Когда Ласаро был в агонии, в дом вошли деревенские – у нас в деревнях принято присутствовать при агонии – и стали молиться, поручая душу брата дону Мануэлю, святому Мануэлю Доброму, мученику. Брат ничего не сказал, ему уже нечего было сказать, все уже было сказано, осталось в памяти. Стало одной скрепой больше между двумя ипостасями Вальверде-де-Лусерны: той, что скрывается под толщей вод, и той, что глядится в их зеркало; брат был уже одним из мертвых, сопровождающих нас в жизни; на свой лад – одним из наших святых.
Двадцать вторая
Осталась я одна, и в такой скорби, что не передать словами, но в своей деревне и с народом своей деревни. И вот теперь, когда утратила я святого Мануэля, отца души моей, и Ласаро, брата моего по духу еще более, чем по крови, теперь только я вижу, что состарилась и как состарилась. Но разве я их утратила? Разве состарилась? Разве все ближе моя смерть? Надо жить! И он научил меня жить, всех нас научил жить, чувствовать жизнь, чувствовать смысл жизни, погружаться в душу горы, в душу озера, в душу народа нашей деревни – и растворяться там, чтобы остаться навсегда. Всей жизнью своей он научил меня растворяться в жизни народа моей деревни, и я замечала движение часов, и дней, и лет не в большей степени, чем замечала движение воды в озере. Мне казалось, что в жизни моей ничто не может измениться. Я не ощущала, что старею. Я жила уже не в себе самой, но в своем народе, и народ мой жил во мне. То, что я хотела сказать, они, те, кто был со мною, говорили, сами того не желая. Я выходила на улицу, а наша улица – та же проезжая дорога, и всех, кого я встречала, я знала, а потому жила в них и забывала о себе; а вот в Мадриде, где мы с братом были несколько раз, я чувствовала себя нестерпимо одинокой, потому что никого не знала и мне было мучительно от такого множества незнакомых.

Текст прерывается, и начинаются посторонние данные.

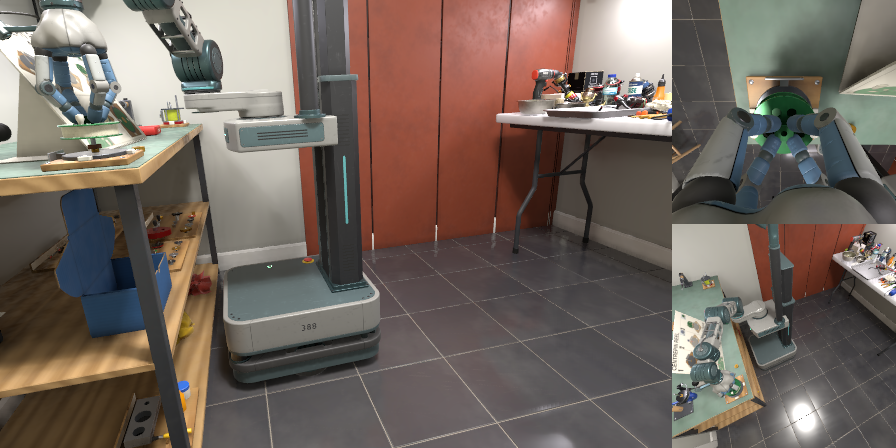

И теперь, когда я пишу эти записки, эту сугубо личную исповедь, рассказывающую о том, как познала я на своем опыте чужую святость, я верю, что дон Мануэль Добрый, что мой святой Мануэль и мой брат Ласаро, умирая, верили, что не верят в то, что всегда для нас важнее, но все же верили в своем неверии, ибо предметом их веры было отчаяние деятельное и смиренное.
Но почему – частенько спрашиваю я себя – дон Мануэль не попытался обратить брата, прибегнув к обману, ко лжи, почему не притворился верующим в своем неверии? И я поняла: дон Мануэль видел, что брата ему не обмануть, что от обмана толку не будет, что он сможет обратить брата, только прибегнув к правде, к своей правде; что он ничего не добьется, если попробует разыграть перед братом ту комедию – а вернее, трагедию, – которую разыгрывал, чтобы спасти народ. И этим способом он действительно привлек на свою сторону брата, заставив войти в свою игру, пусть нечестную, но зато благочестивую, заставив брата с помощью правды смерти уверовать в разумность жизни. И таким же путем привлек он на свою сторону меня, и я никогда никому не проговорилась об их боговнушенной, их святой игре. А все потому, что я верила и верю: Господь наш, руководствуясь потаенными и священными намерениями, сам внушил им обоим веру в собственное неверие. И быть может, в конце земного их странствия спала повязка с их очей. А сама я – верую?
Двадцать третья
И сейчас, когда пишу я все это здесь, в старом родном доме, и мне уже за пятьдесят, и уже припорошены белым и волосы мои, и воспоминания, – за окном идет снег, снегом заносит озеро, гору, заносит память об отце моем, приехавшем из других краев, память о моей матери, о брате Ласаро, о моем народе, о моем святом Мануэле, и еще заносит снегом память о бедном Бласильо, моем Бласильо, да узрит он меня с небес. Снег размывает углы и тени, ведь снег светится и в ночи. И я не знаю, что правда, что вымысел, что видела въявь, а что мне только привиделось во сне, – вернее, что мне привиделось во сне, а что я только видела въявь, – ни что знала я, ни во что верила. Не знаю, у меня такое чувство, будто я переношу на эту бумагу, белую, как снег за окном, все, чем полна была моя душа, оно заполнит бумагу, а душа моя опустеет. На что мне теперь все то, чем полнилась она?